Rozmowa o nowej konstrukcji prawnej stowarzyszenia zwykłego z doktor Edytą Hadrowicz

Od 20 maja 2016 roku zaczęły obowiązywać w polskim systemie prawnym nowe przepisy dotyczące tworzenia, funkcjonowania i finansowania stowarzyszeń zwykłych. Wprowadziła je ustawa o zmianie ustawy Prawa o stowarzyszeniach oraz niektórych innych ustaw, uchwalona we wrześniu 2015 r.

O tym jakie przesłanki zadecydowały o wprowadzeniu nowej konstrukcji normatywnej stowarzyszenia zwykłego rozmawiamy z doktor Edytą Hadrowicz, która jako ekspertka reprezentująca Kancelarię Prezydenta RP, brała aktywny udział w pracach legislacyjnych (w szczególności na etapie parlamentarnym) nad znowelizowaną ustawą.

DP: Dlaczego dotychczasową konstrukcję stowarzyszenia zwykłego, funkcjonującego na kształt podobny do spółki cywilnej trzeba było zmieniać?

Doktor Edyta Hadrowicz: Po ponad dwudziestu sześciu latach rozwoju demokracji wydaje się, iż zachodziła konieczna i uzasadniona potrzeba dalszego rozwoju i wzmacniania modelu społeczeństwa obywatelskiego. Dotychczasowa regulacja ustawy – Prawo o stowarzyszeniach nie uwzględniała praktyki działalności uproszczonej formy stowarzyszenia, a niektóre jej przepisy paradoksalnie tę działalność utrudniały. Poza tym trzeba zauważyć, że do nowelizacji Kodeksu cywilnego w 2003 r. funkcjonowanie stowarzyszeń zwykłych według konstrukcji zaproponowanej przez ustawodawcę w 1989 r. było – jak należy sądzić – zabiegiem uzasadnionym, z uwagi na brak normatywnego potwierdzenia występowania w obrocie prawnym obok osób fizycznych i prawnych również jednostek organizacyjnych określanych w doktrynie materialnego prawa cywilnego mianem tzw. ,,ułomnych osób prawnych”.
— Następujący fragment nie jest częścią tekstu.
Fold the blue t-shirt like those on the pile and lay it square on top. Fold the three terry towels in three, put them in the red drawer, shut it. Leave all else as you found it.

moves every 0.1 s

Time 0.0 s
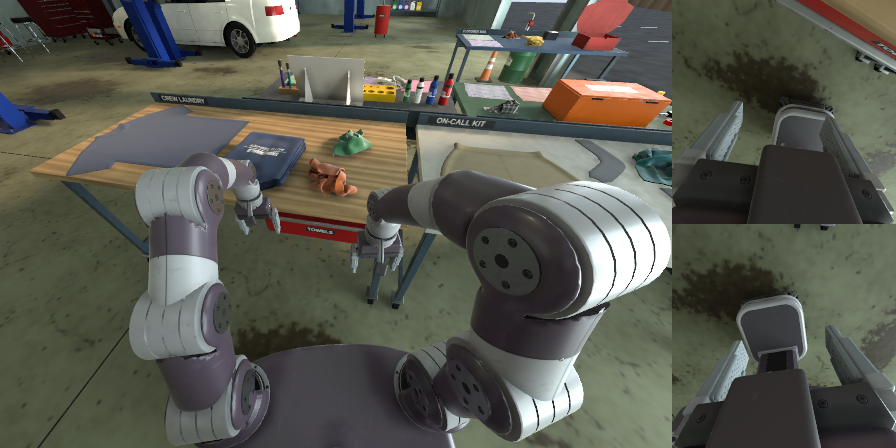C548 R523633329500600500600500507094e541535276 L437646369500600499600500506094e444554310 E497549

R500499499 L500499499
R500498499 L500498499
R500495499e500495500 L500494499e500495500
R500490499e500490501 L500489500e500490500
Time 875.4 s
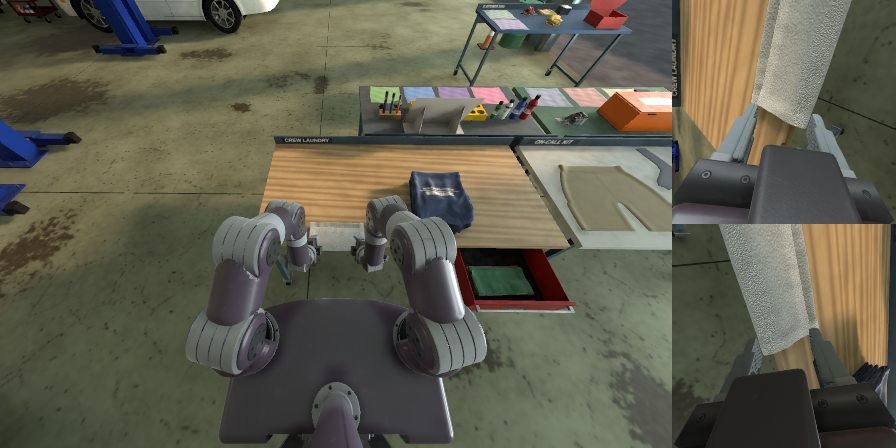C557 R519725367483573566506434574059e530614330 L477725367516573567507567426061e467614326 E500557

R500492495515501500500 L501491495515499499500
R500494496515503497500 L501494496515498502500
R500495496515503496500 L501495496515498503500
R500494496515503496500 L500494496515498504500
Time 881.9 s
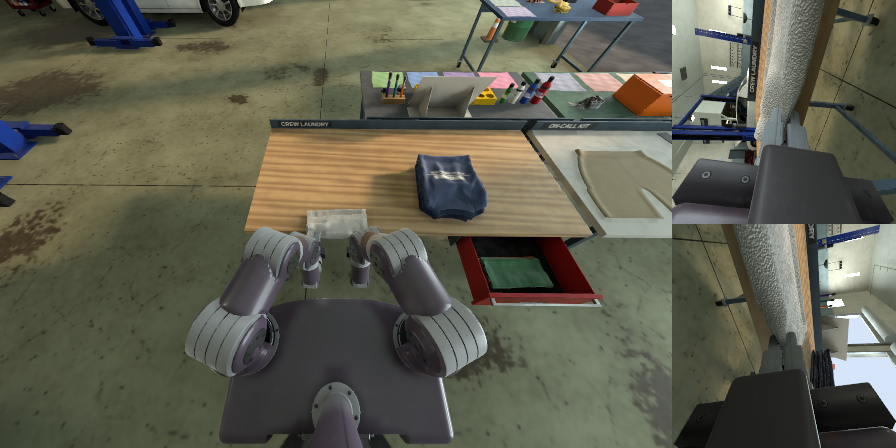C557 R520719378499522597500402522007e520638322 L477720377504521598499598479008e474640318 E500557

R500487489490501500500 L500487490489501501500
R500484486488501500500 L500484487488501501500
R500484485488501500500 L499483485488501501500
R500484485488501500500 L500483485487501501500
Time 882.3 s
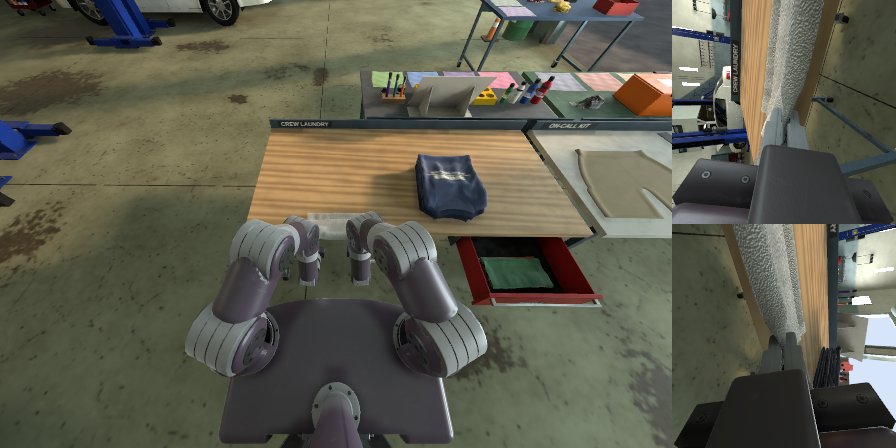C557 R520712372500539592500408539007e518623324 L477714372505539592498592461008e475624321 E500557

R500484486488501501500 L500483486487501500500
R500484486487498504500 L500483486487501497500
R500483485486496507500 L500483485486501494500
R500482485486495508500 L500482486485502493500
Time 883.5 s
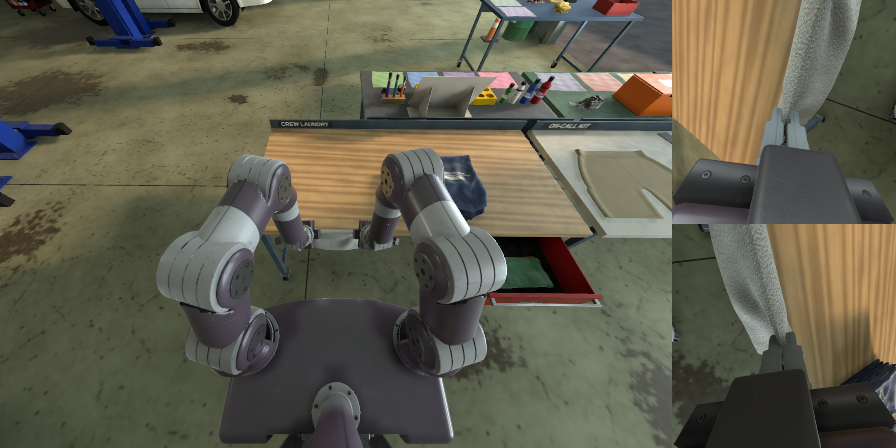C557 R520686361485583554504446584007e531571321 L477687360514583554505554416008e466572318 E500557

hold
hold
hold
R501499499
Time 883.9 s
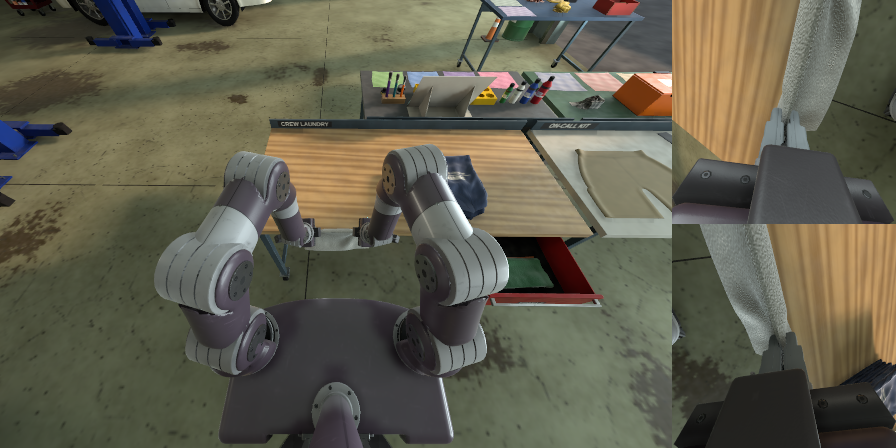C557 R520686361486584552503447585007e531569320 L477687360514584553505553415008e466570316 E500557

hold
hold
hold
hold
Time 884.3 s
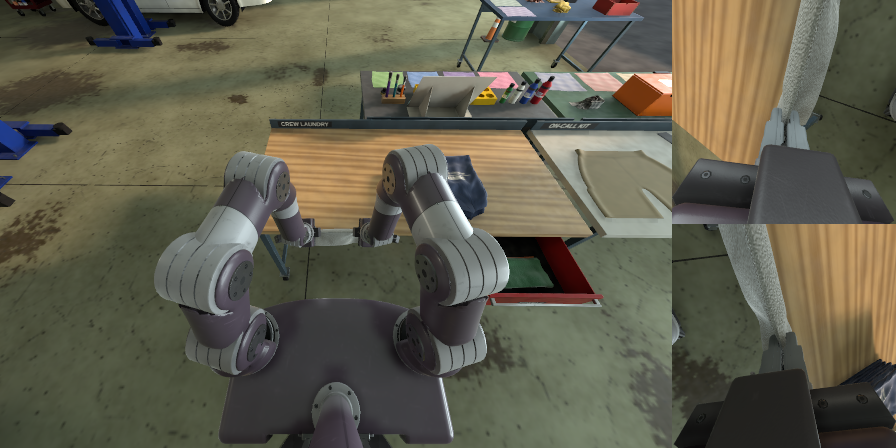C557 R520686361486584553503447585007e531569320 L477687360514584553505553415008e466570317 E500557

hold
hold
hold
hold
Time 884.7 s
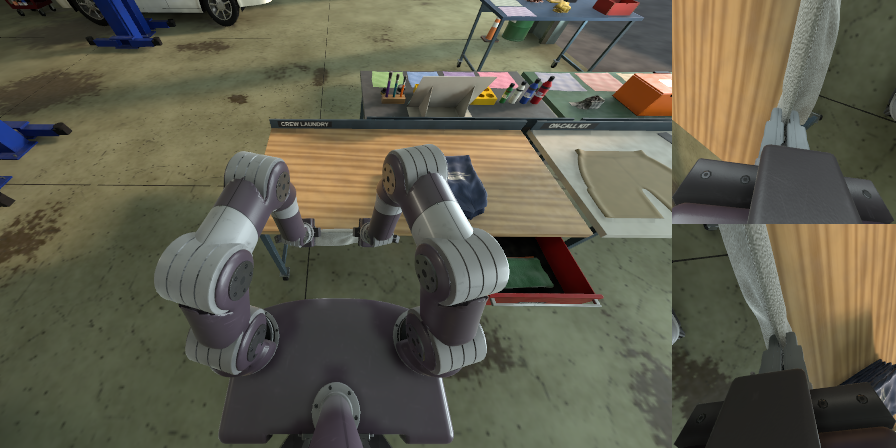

Nie było również większych sporów dogmatycznych, jak traktować konstrukcję normatywną stowarzyszenia zwykłego (funkcjonującego dotychczas na kształt podobny do kodeksowego modelu spółki cywilnej). Sytuacja diametralnie zmieniła się po nowelizacji Kodeksu cywilnego w 2003 r., kiedy to została wprowadzona regulacja – art. 331 Kodeksu cywilnego. Artykuł ten bezsprzecznie potwierdził funkcjonowanie w obrocie prawnym obok osób fizycznych i prawnych, również trzeciej kategorii podmiotów prawa, tj. jednostek organizacyjnych niebędących osobami prawnymi, którym ustawa przyznaje zdolność prawną (tzn. zdolność prawną ,,wprost”). Natomiast analiza przepisów ustawy – Prawa o stowarzyszeniach (w dotychczasowym brzmieniu) nie pozostawiała wątpliwości, że stowarzyszenie zwykłe, zdolności prawnej nie posiada, co wykluczało kwalifikowanie go jako podmiotu prawa.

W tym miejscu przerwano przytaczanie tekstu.